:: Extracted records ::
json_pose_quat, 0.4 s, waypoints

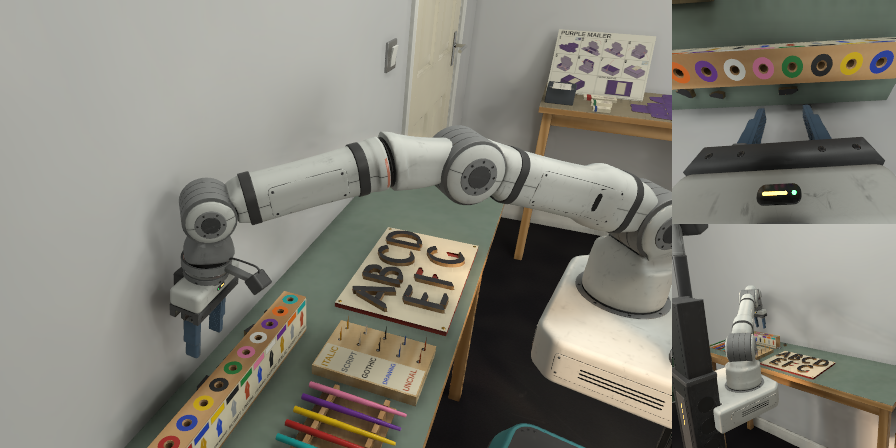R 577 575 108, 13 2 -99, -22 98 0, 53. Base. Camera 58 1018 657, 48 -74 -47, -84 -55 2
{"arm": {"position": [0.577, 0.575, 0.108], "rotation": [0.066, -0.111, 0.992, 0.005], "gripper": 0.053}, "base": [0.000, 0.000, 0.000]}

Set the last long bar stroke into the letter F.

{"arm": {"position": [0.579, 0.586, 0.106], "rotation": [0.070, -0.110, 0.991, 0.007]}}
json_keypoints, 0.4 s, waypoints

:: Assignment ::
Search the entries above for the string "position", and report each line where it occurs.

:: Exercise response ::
{"arm": {"position": [0.577, 0.575, 0.108], "rotation": [0.066, -0.111, 0.992, 0.005], "gripper": 0.053}, "base": [0.000, 0.000, 0.000]}
{"arm": {"position": [0.579, 0.586, 0.106], "rotation": [0.070, -0.110, 0.991, 0.007]}}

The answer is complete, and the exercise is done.